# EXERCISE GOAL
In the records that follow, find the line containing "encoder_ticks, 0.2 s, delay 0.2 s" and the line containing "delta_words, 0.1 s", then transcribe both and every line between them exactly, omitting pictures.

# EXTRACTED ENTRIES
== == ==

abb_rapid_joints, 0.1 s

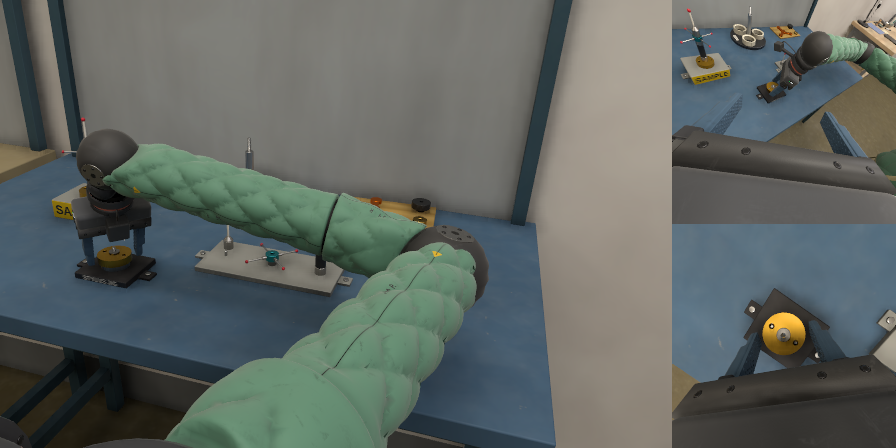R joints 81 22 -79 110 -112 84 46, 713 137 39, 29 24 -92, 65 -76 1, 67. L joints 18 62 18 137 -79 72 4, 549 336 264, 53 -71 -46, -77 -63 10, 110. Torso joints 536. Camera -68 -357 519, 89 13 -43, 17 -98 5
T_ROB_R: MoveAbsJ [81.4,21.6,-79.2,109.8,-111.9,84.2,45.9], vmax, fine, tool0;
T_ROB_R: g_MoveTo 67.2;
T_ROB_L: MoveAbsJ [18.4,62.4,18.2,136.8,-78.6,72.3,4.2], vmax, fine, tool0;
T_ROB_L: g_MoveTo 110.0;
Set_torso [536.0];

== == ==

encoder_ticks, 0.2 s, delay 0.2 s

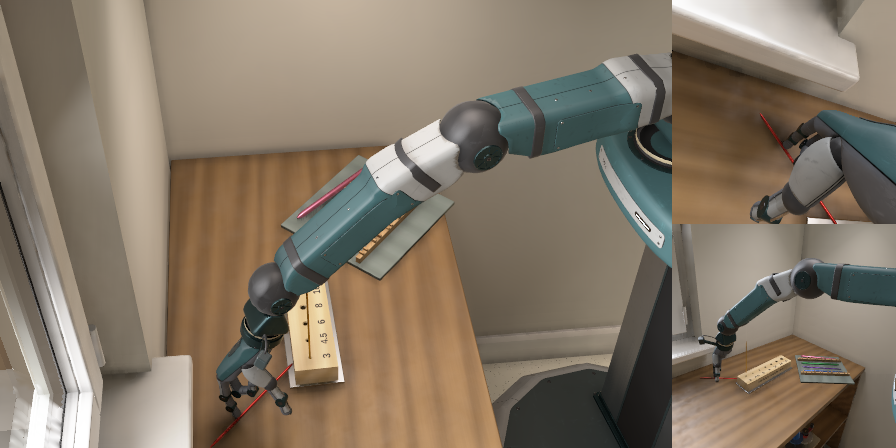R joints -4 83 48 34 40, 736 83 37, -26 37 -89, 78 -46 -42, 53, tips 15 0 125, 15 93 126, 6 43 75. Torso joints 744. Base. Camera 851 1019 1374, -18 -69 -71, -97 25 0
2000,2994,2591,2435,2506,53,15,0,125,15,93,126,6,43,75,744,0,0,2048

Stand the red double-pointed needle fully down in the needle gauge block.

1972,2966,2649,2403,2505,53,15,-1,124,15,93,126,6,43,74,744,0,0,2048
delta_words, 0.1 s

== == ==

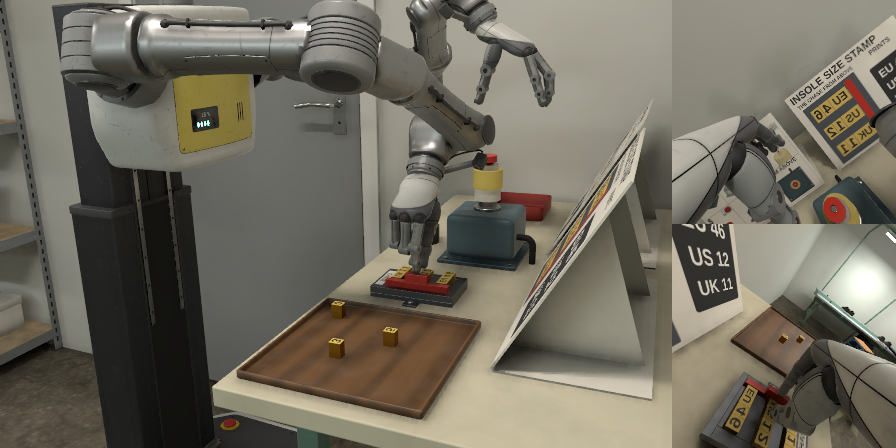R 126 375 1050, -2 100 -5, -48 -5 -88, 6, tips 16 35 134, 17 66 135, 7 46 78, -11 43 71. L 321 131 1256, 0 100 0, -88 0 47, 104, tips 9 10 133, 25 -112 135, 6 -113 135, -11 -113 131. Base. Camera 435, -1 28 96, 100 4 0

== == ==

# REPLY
encoder_ticks, 0.2 s, delay 0.2 s

R joints -4 83 48 34 40, 736 83 37, -26 37 -89, 78 -46 -42, 53, tips 15 0 125, 15 93 126, 6 43 75. Torso joints 744. Base. Camera 851 1019 1374, -18 -69 -71, -97 25 0
2000,2994,2591,2435,2506,53,15,0,125,15,93,126,6,43,75,744,0,0,2048

Stand the red double-pointed needle fully down in the needle gauge block.

1972,2966,2649,2403,2505,53,15,-1,124,15,93,126,6,43,74,744,0,0,2048
delta_words, 0.1 s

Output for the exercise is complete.